The prevailing approach for building component-based architectures is via model-driven architecture (MDA), and the MDA approach provides a foundation for the development of an SOA. In An MDA Manifesto (MDA Journal May 2004), Grady Booch comments that an MDA is "a style of enterprise application development and integration based on using automated tools to build system independent models and transform them into efficient implementations". The MDA approach provides for more efficiency in the IT development process through tool-based generation of artifacts, as well as enabling business stakeholders to participate in development of business processes. MDA is rapidly converging with both SOMA (service-oriented modeling and architecture) and SODA (service-oriented development of applications) methodologies for service-oriented application development.

In Guide to Enterprise IT Architecture (C Perks/T Beveridge), Perks states that "IT persists in reinventing technical functions because the existing functions were not built by the current faction. At some times this approach may be perfectly justifiable; however in the many circumstances it is merely a whim of the project team. Application development is all about business functions, not building technical infrastructure". This comment underscores the need for an enterprise-governed approach to developing integration in tandem with the application of a separation-of-concerns perspective to building enterprise-level integration strategies.

The WebSphere Integration Reference Architecture

Business integration benefits from an enforcement of separation of concerns to integrate data and applications as appropriate for business needs. It is not enough to have a process solution or an application server foundation - it is the aggregation of multiple integration styles using common components and services that provide long term sustainability, preserves investment in existing IT assets, and avoids exposure to a "cobbled" integration approach. Effective business integration also requires an operating environment that supports the implementation of service-oriented solutions, can be implemented in a modular, build-as-you-go fashion, and supports all functions required for enterprise-level implementations.

The WebSphere Integration Reference Architecture provides a comprehensive set of services to enable business integration. The services provide the breadth of functionality needed to solve integration requirements. More importantly, the component services can be implemented in stages to enable incremental evolution on a project-by-project basis while working towards an enterprise integration solution architecture. Although specific projects may not require all of these services, enterprise-level integration will require the ability to add these functional capabilities to the integration architecture. The resultant architecture provides for separation of concerns by enabling business logic, control logic, routing and transformation logic to be loosely-coupled and, as a result, more flexible to change. At the organizational level, this approach facilitates simpler integration solution development and enhances maintainability and operation of the solution.

The WebSphere Integration Reference Architecture (Figure 2) shows the key integration functions that are required for comprehensive, enterprise-level solutions. These service groupings provide the ability to apply separation of concerns to enterprise integration requirements, and lead to a convergence with the principles of service-oriented architecture, as they apply to integration.

Figure 2. WebSphere Integration Reference Architecture
Figure 2. WebSphere Integration Reference Architecture
Figure 2. WebSphere Integration Reference Architecture

This high-level architecture depicts the integration functions/services required to enable a comprehensive approach to integration.
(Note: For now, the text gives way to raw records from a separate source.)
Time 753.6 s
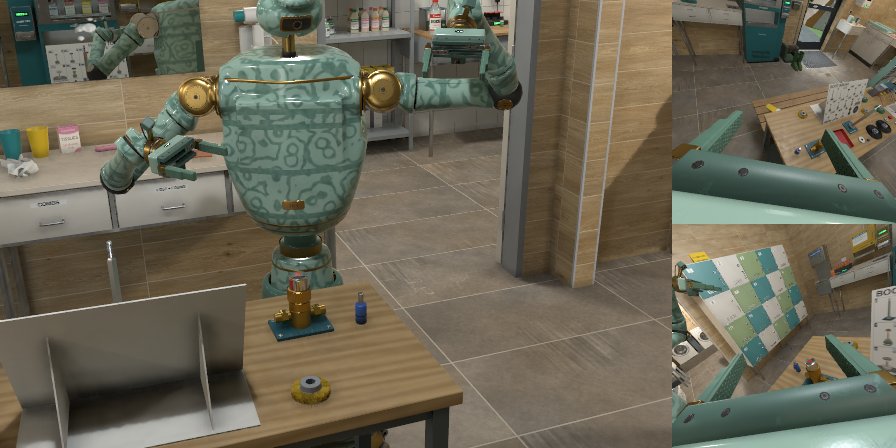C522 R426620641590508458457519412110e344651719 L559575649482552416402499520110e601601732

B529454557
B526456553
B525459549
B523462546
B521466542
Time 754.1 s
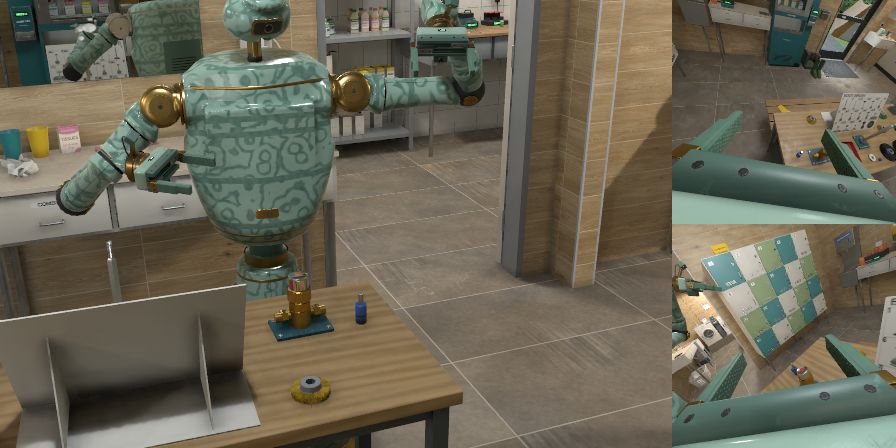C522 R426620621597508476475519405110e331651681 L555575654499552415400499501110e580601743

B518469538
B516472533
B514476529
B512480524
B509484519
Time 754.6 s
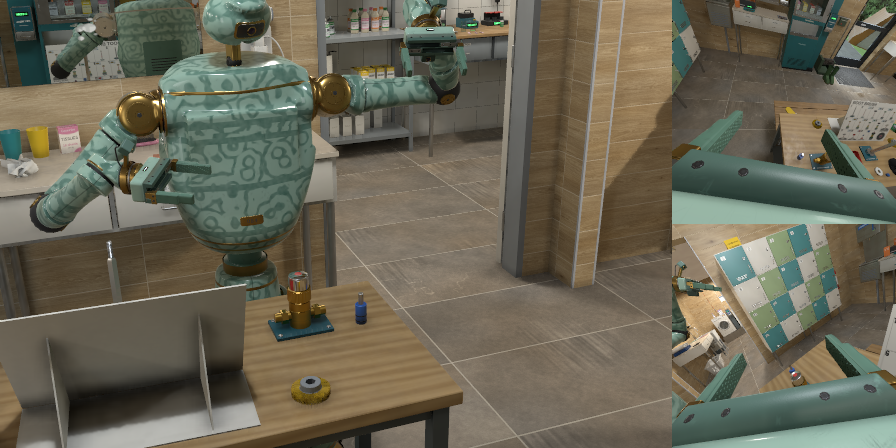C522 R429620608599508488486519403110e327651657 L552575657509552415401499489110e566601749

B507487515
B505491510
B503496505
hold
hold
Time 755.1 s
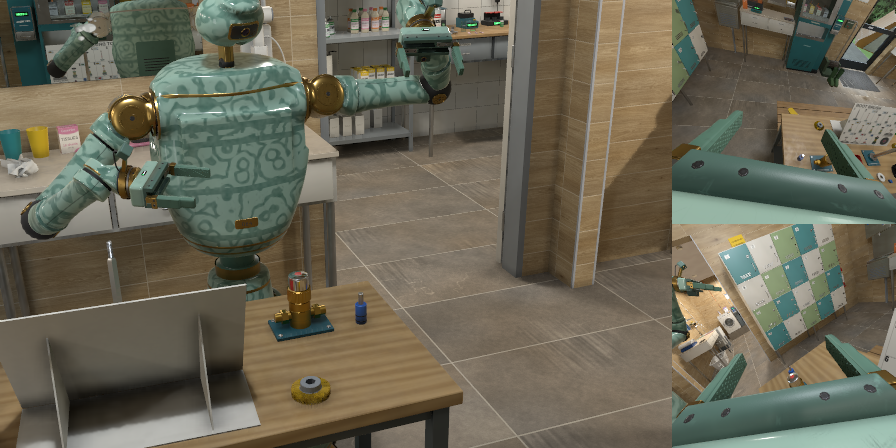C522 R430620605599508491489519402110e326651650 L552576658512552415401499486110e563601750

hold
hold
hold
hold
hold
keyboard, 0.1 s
Since these services are described by their interfaces and not by their implementation, a given solution may be made up of mainframe applications, local, or remote services, choreographed processes described by BPEL (the standard for business process description) or components built with J2EE. The implementations of these integration components provide support for non-functional requirements including reliability, security, availability, and management at both the operating environment level, and the component/service level as well.

Connectivity services

At the core of the WebSphere Integration Reference Architecture is the connectivity services. This component provides the infrastructure to support and instantiate the Enterprise Service Bus (ESB) architectural pattern. The ESB delivers inter-connectivity services across the distributed component topology. Transport services, event services, and mediation services are provided through the ESB. Transport services provide the fundamental connection layer; event services enable the system to respond to specific events arising as part of a business process; mediation services enable the loose-coupling between interacting services in the system. The ESB essentially becomes the extended enterprise's arterial system providing messaging, notification, and invocation services across the enterprise's various operating environments. The ESB is a key factor in enabling the service orientation of the WebSphere Integration Reference Architecture to be leveraged for implementing service-oriented solutions today, as well as in the future.
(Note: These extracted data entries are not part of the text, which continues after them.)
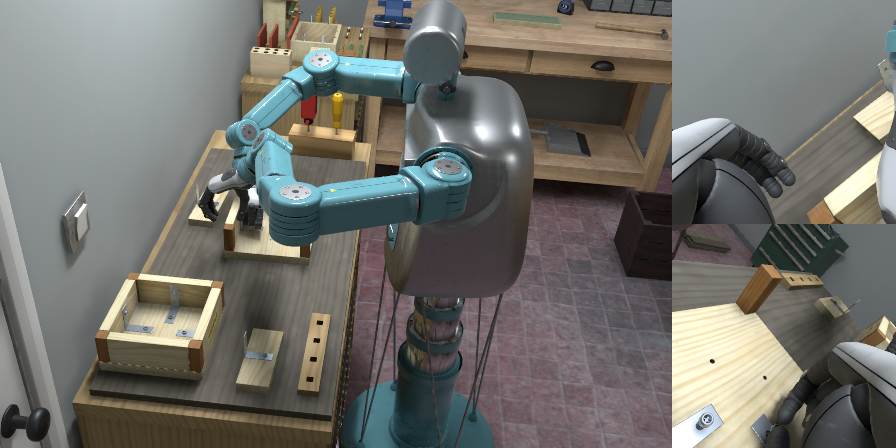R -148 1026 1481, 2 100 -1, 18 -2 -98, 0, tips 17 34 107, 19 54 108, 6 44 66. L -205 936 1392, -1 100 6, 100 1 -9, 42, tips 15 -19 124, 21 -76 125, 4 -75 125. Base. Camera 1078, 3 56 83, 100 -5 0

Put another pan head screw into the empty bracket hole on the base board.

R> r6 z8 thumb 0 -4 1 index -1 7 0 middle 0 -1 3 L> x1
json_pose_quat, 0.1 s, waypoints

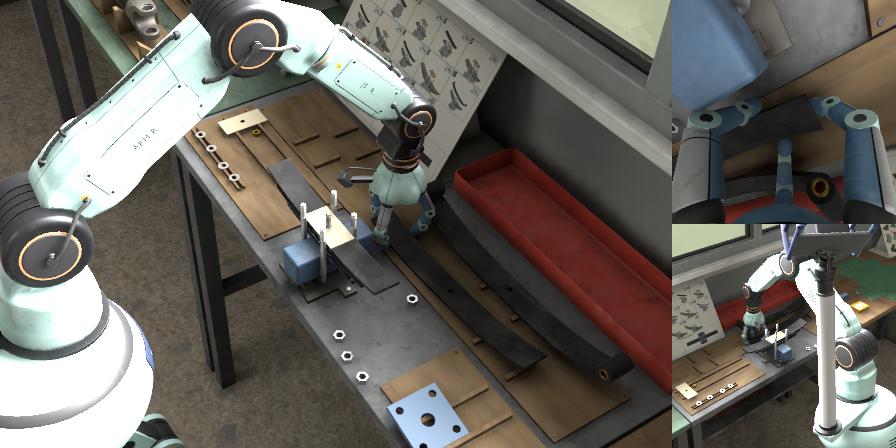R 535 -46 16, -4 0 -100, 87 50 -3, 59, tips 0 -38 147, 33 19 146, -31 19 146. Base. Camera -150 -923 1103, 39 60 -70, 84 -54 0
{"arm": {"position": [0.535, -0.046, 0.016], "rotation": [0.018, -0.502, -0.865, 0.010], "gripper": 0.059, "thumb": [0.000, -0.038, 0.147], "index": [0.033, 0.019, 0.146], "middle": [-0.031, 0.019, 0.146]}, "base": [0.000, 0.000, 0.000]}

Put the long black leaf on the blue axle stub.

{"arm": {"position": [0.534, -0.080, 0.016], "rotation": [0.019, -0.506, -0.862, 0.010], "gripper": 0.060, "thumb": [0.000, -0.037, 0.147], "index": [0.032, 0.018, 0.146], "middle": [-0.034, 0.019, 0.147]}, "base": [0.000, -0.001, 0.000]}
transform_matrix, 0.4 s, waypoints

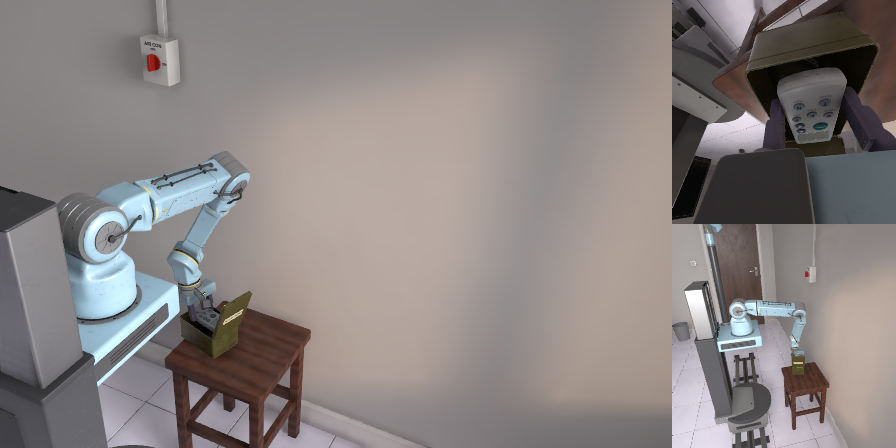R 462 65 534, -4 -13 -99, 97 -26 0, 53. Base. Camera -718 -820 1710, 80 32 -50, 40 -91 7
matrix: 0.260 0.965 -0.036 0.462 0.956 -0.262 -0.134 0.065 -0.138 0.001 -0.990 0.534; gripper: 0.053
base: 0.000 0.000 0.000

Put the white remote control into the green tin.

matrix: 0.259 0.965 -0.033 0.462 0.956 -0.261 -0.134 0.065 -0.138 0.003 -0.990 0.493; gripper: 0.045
The ESB provides for multiple connection technology alternatives to support multiple messaging topologies and patterns, along with implementations such as SOAP/HTTP, RMI/IIOP, and others. In most cases, loosely-coupled connections are required to facilitate the management of interactions between services. However, some transactions, by their nature and critical business functionality, may require tightly coupled connections. Both patterns are supported within the WebSphere ESB architecture. The requirement for support of heterogeneous technologies is reflected in support for multiple protocols within a message flow instance, middleware interoperability, specification of different qualities of service (such as persistence, reliability, transactional management, availability), support for various message distribution, and routing (to include publish-subscribe, queue-based, and broadcast-based). Additionally, the connectivity services and ESB architecture provide support for specialized message/information delivery, such as Point-of-Sales, SCADA, and other pervasive device solutions. Customers using current solutions with WebSphere MQ can implement the ESB pattern today and will be able to support new protocols as they emerge.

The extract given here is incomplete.